マイナンバー、法人番号利用で社会保険調査が効率化

平成28年1月からマイナンバー制度が導入されます。

マイナンバー、法人番号利用で社会保険調査が効率化

 

この制度は、税金と社会保障に関する様々な分野に影響を与えるものと考えられます。

 

以下では、マイナンバーが社会保険調査に与える影響について考えます。

法人番号と各分野の事業所番号について

マイナンバーといえば、国民1人1人に付番される12桁の個人番号が有名ですが、法人に対しても13桁の法人番号が付番されます。

 

さて、社会保険(健康保険・厚生年金保険)に加入している事業所には、社会保険事業所番号が付番されています。

 

一方、雇用保険の適用事業にも、雇用保険事業所番号が付番されています。

  • 法人番号
  • 社会保険事業所番号
  • 雇用保険事業所番号

これら3つの番号を使えば、社会保険の加入義務のある従業員を社会保険に加入させているかどうかの調査を簡単に行なえるようになります

厚生年金の加入基準の緩和について

2016年10月から、週所定労働時間20時間以上、月額賃金8.8万円以上のパートやアルバイトの方にも厚生年金の加入義務が拡大します。

 

この基準は、最初は従業員501人以上の大企業が対象ですが、対象枠は徐々に拡大していくものと予想されています。

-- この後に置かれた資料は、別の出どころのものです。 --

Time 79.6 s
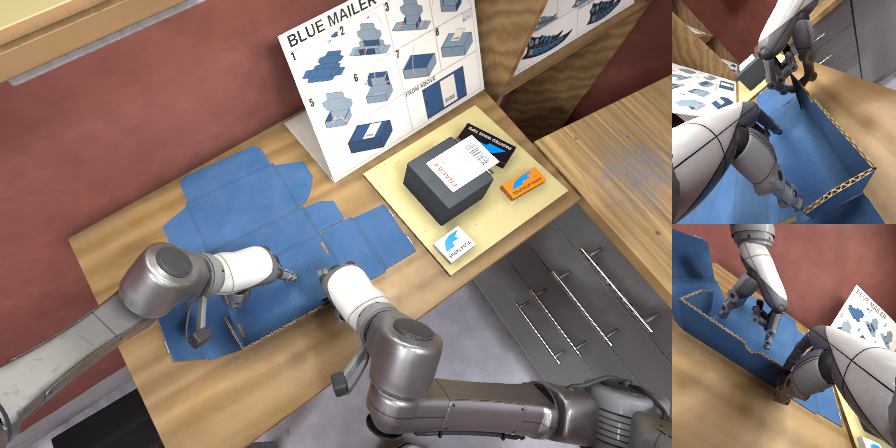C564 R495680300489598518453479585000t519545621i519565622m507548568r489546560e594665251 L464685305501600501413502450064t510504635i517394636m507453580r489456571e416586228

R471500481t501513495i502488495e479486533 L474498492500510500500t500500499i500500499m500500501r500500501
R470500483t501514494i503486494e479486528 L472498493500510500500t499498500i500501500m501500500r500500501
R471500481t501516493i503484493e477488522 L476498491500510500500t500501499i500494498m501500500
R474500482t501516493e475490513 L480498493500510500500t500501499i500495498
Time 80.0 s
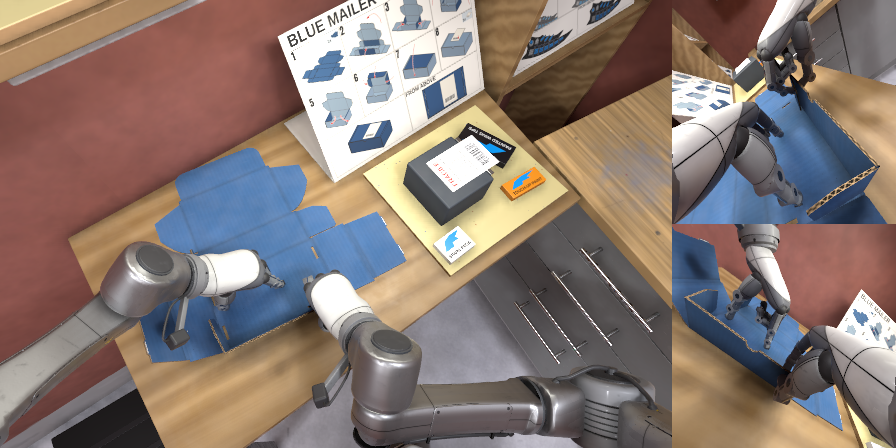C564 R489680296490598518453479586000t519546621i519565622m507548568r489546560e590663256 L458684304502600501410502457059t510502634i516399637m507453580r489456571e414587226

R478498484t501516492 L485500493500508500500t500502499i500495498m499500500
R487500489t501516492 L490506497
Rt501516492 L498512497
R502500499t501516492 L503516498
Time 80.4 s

仮にすべての企業で、週所定労働時間20時間以上、月額賃金が8.8万円以上の方に厚生年金の加入義務が生じた場合

週所定労働時間20時間以上というのは、雇用保険の加入義務が発生する基準ですし、月額賃金8.8万円以上というのは、所得税の源泉徴収が開始する金額です。

 

つまり、改正後の厚生年金の加入基準によると、雇用保険の加入基準を満たし、所得税の源泉徴収が行われている人は、厚生年金の加入義務が生ずることになります。

法人番号や事業所番号の役割について

社会保険の事業所番号が分かれば、その番号を専用端末に入力すれば、その事業所の厚生年金加入者が分かります。

 

また、雇用保険の事業所番号が分かれば、その番号を専用端末に入力すれば、その事業所の雇用保険被保険者が分かります。

 

マイナンバー制度が導入され、法人から給与を受ける者は、法人に対してマイナンバーを提出しなくてはなりませんが、そのマイナンバーを利用して法人の従業員のデータベースが作成され、それが法人番号に紐付けされると、法人番号から、その法人の所得税の源泉徴収対象者が分かります。

厚生年金の未加入調査の方法について

厚生年金の加入調査を行う場合、法人番号を利用すれば、

  • 事業所の厚生年金加入者数
  • 事業所の雇用保険加入者数
  • 所得税の源泉徴収対象者数

の3つを同時に調査できます。

 

この場合で、厚生年金の加入義務者は、雇用保険加入者及び所得税の源泉徴収対象者になるはずですから、厚生年金の未加入者がいない場合には、原則として、3つの人数は一致するはずです。

 

しかし、同一の事業所内において、雇用保険被保険者数や所得税の源泉徴収対象者数に比べて、厚生年金加入者の数が異常に少ない場合には、厚生年金の加入義務のあるものに加入をさせていない未加入問題が疑われます。

 

厚生年金の未加入調査の方法について

マイナンバーの法人番号の導入で、これらの調査がコンピューター上で簡単に行われるようになりますので、厚生年金の加入基準の変更とあわせて、今後は、厚生年金保険の未加入があると、より簡単に行政機関に把握されるようになります。

 

充分な注意が必要です。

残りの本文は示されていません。